In this episode I've reviewed `buildClonedLoops` and `cloneLoopNest`.

================
Comment at: lib/Transforms/Scalar/SimpleLoopUnswitch.cpp:1461
+  SmallPtrSet<BasicBlock *, 4> SkippedLoopAndExitBlocks;
+  if (ContinueSuccBB->getUniquePredecessor() ||
+      llvm::all_of(predecessors(ContinueSuccBB), [&](BasicBlock *PredBB) {
----------------
chandlerc wrote:
> sanjoy wrote:
> > Again, I think you can just directly ask the domtree for this.
> There is a BasicBlockEdge query to the domtree, but I'm not sure its a good idea...
> 
> For a branch instruction, it would be fine. But when this becomes a switch, I think it'll do the wrong thing. There, we'll be fine if there are multiple "continue" edges from the switch's parent BB to the continue successor BB, but because there are multiple edges, the edge-based dominates query will return false.
> 
> A different way of looking at this is that this is actually materially different from the dominates query -- this doesn't check if there is *a* dominating edge, it checks if there are any edges entering this successor from a block other than the parent of the unswitched terminator.
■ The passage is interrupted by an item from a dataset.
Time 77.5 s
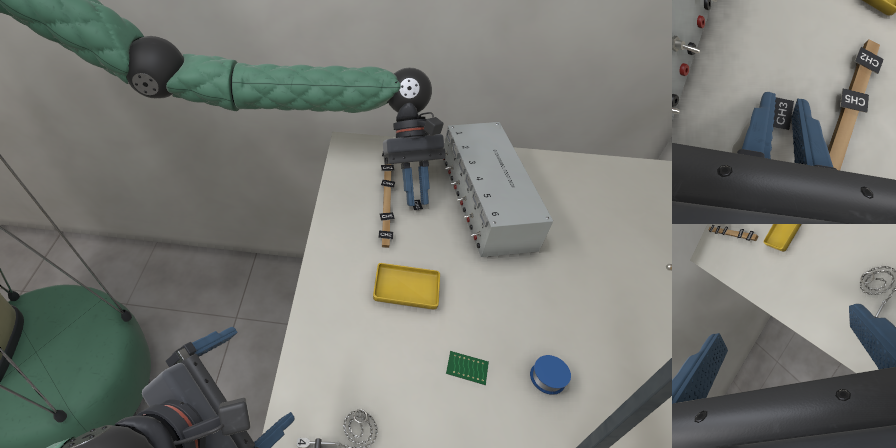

Which is also what the code is somewhat obviously doing.
> 
> Anyways, happy to rewrite this if you still prefer a method query, but curious whaht exact query you would prefer.
I see -- this sounds fine assuming you're going to generalize this code to switches (as opposed to having a different code path for them altogether).  However, I'd suggest pulling out a helper function.

================
Comment at: lib/Transforms/Scalar/SimpleLoopUnswitch.cpp:759
+static Loop *cloneLoopNest(Loop &OrigRootL, Loop *RootParentL,
+                           ValueToValueMapTy &VMap, LoopInfo &LI) {
+  auto CloneLoopBlocks = [&](Loop &OrigL, Loop &ClonedL) {
----------------
Can `VMap` be a const reference?

================
Comment at: lib/Transforms/Scalar/SimpleLoopUnswitch.cpp:760
+                           ValueToValueMapTy &VMap, LoopInfo &LI) {
+  auto CloneLoopBlocks = [&](Loop &OrigL, Loop &ClonedL) {
+    assert(ClonedL.getBlocks().empty() && "Must start with an empty loop!");
----------------
I'd call this `AddClonedBlocksToLoop`, `CloneLoopBlocks` sounds like you're cloning the blocks themselves.

================
Comment at: lib/Transforms/Scalar/SimpleLoopUnswitch.cpp:767
+      if (LI.getLoopFor(BB) == &OrigL)
+        LI.changeLoopFor(ClonedBB, &ClonedL);
+    }
----------------
Add an assert that `ClonedBB` does not have a containing loop yet.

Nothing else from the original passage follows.